Analysts expect some producers could bulk up their capital programs during next year if oil prices stabilize and the outlook on the pandemic — and the impact of demand for energy — becomes clearer. Stronger natural gas prices in recent months have also led to some modest spending increases.

According to provincial estimates, total industry capital spending next year in Alberta will edge up slightly to $19.4 billion, an increase of $1.7 billion from current levels, yet still about 25 per cent below last year’s activity.
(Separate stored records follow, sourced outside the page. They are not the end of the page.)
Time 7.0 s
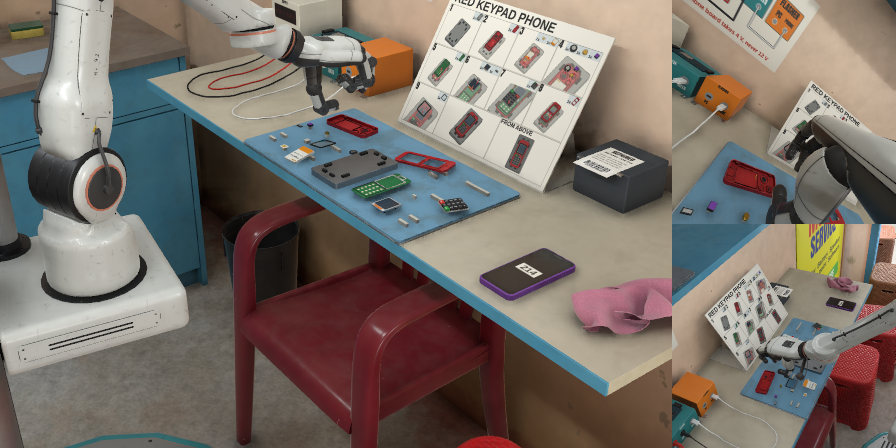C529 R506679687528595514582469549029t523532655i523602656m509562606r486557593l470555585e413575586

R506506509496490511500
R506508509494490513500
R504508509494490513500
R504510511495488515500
Companies that have made larger acquisitions — such as Whitecap Resources Inc. and Tourmaline Oil Corp. — are also planning on spending more in 2021, although overall expenditures will largely be flat next year, according to ATB Capital Markets.

“The higher oil price has some fragility to it,” cautioned analyst Patrick O’Rourke of ATB Capital Markets.

“We need to get a better line of sight on what hopefully the post-COVID economy and demand looks like. And that is when I think producers will start to re-evaluate.”

Chris Varcoe is a Calgary Herald columnist.